Pada penelitian ini, dilaporkan bahwa setelah 5 tahun terjadi peningkatan intensitas latihan pada kelompok yang diberikan intervensi latihan aerobik, yang diiringi dengan perbaikan kondisi pasien sindrom metabolik. Pasien yang mendapat intervensi olahraga juga dilaporkan mengalami penurunan kebutuhan terhadap obat-obatan, terutama penggunaan obat hipertensi dan total penggunaan obat secara keseluruhan.[7]
Beberapa pertimbangan khusus dalam peresepan olahraga pada pasien sindrom metabolik adalah:
- Olahraga dimulai dengan intensitas ringan-sedang
- Karena sebagian besar pasien dengan sindrom metabolik memiliki masalah overweight dan obesitas, pertimbangan olahraga untuk pasien berat badan berlebih harus dimasukkan
- Pemeriksaan tekanan darah sebelum olahraga diperlukan pada pasien dengan hipertensi, karena adanya risiko peningkatan tekanan darah selama latihan
- Pemeriksaan prepartisipasi sangat dianjurkan, terutama pada pasien yang telah memiliki faktor risiko kardiovaskular demi keamanan selama latihan
- Pemantauan dilakukan setiap 1 bulan untuk lingkar pinggang dan berat badan. Sedangkan pemeriksaan laboratorium, seperti kadar gula darah dan profil lipid, dilakukan setiap 3 bulan[4,8]
Resep Olahraga untuk Pasien Sindrom Metabolik
Secara umum, resep olahraga untuk pasien sindrom metabolik mengacu kepada frekuensi, intensitas, durasi dan tipe yang mirip dengan dewasa sehat, sembari mempertimbangkan berat badan, tekanan darah, dan komorbiditas masing-masing pasien. Secara umum, pasien sindrom metabolik disarankan melakukan olahraga dengan intensitas sedang dengan durasi total minimal 150 menit setiap minggu.[9]

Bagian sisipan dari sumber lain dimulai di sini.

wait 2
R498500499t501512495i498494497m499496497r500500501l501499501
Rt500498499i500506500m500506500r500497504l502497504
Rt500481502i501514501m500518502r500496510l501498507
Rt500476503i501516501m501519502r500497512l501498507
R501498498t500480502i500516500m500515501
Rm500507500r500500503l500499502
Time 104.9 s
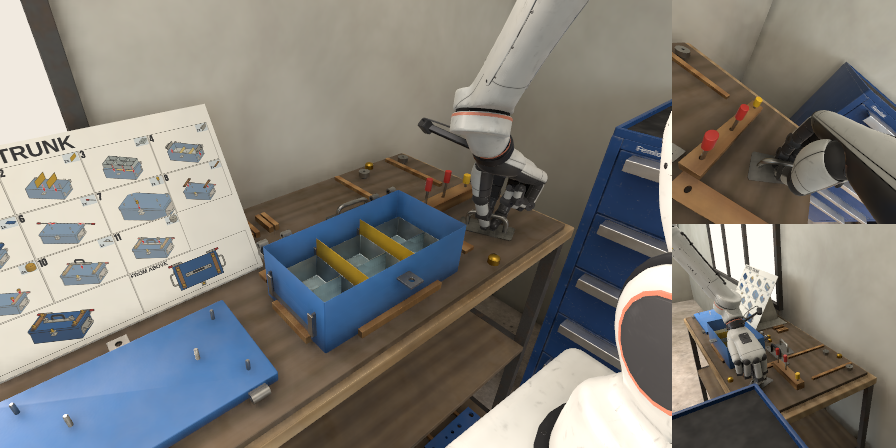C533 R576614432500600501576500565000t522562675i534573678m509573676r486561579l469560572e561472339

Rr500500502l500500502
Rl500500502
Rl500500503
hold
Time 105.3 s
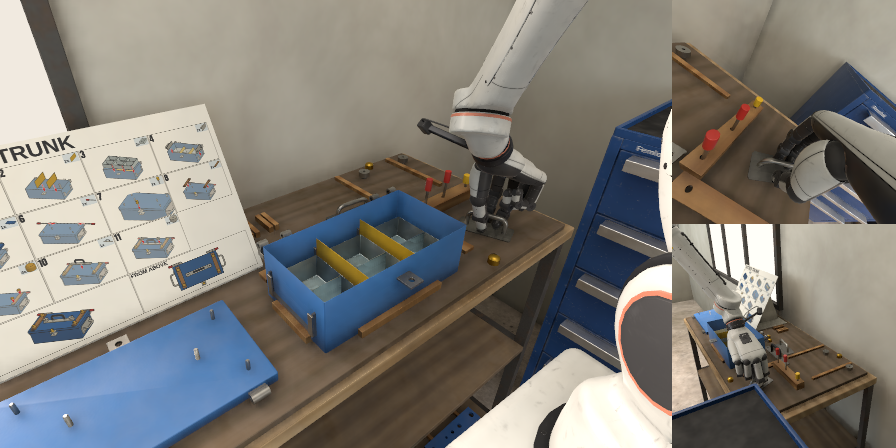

Resep Olahraga Aerobik untuk Sindrom Metabolik
Secara umum, resep olahraga aerobik yang dapat diberikan antara lain:
- Frekuensi: 5 kali seminggu untuk intensitas sedang dan 3 kali seminggu untuk intensitas berat
- Intensitas: intensitas sedang-berat
- Durasi: 30-60 menit untuk intensitas sedang, 20-60 menit untuk intensitas berat
- Tipe: semua jenis olahraga aerobik yang melibatkan gerakan seluruh kelompok otot besar, seperti jogging, senam, dan berenang[6,9]
Resep Latihan Otot untuk Sindrom Metabolik
Resep latihan otot yang dapat diberikan antara lain:
- Frekuensi: 2-3 kali seminggu
- Intensitas: intensitas sedang antara 50-60% 1-RM, pada lansia dimulai dengan 20-50% 1-RM
- Durasi: bisa dimulai dengan 2 set, masing-masing 8 repetisi
- Tipe: resistance training menggunakan mesin untuk kelompok otot besar, free weight dengan dumbel, atau kalistenik[6,9]
Resep Latihan Fleksibilitas untuk Sindrom Metabolik
Resep latihan fleksibilitas yang dapat diberikan pada pasien sindrom metabolik antara lain:
- Frekuensi: 2-3 kali seminggu, jika dilakukan setiap hari diperbolehkan
- Intensitas: peregangan sampai titik terasa tidak nyaman tapi tidak nyeri
- Durasi: menahan peregangan statis selama 15-30 detik. Pada lansia, peregangan dilakukan lebih lama, yaitu 30-60 detik
- Tipe: peregangan statis atau dinamis di seluruh bagian otot besar[6,9]
Kesimpulan
Sindrom metabolik merupakan kumpulan gejala kelainan metabolik yang jika dibiarkan berkelanjutan akan meningkatkan risiko mendapatkan penyakit diabetes, kardiovaskular dan serebrovaskular pasien. Modifikasi gaya hidup, termasuk dengan olahraga, merupakan pilar dari tata laksana sindrom metabolik.
Peresepan olahraga pada pasien dengan sindrom metabolik harus mempertimbangkan berat badan pasien, kondisi kardiovaskular, tekanan darah, dan komorbiditas yang dimiliki. Olahraga yang dianjurkan dapat berupa latihan aerobik, 3-5 kali seminggu, dengan intensitas sedang-berat, dan durasi antara 20-60 menit. Bentuk olahraga lain yang dianjurkan adalah latihan otot 3-5 kali seminggu dengan intensitas sedang-berat; ataupun latihan fleksibilitas 2-3 kali seminggu dalam bentuk peregangan statis dan dinamis.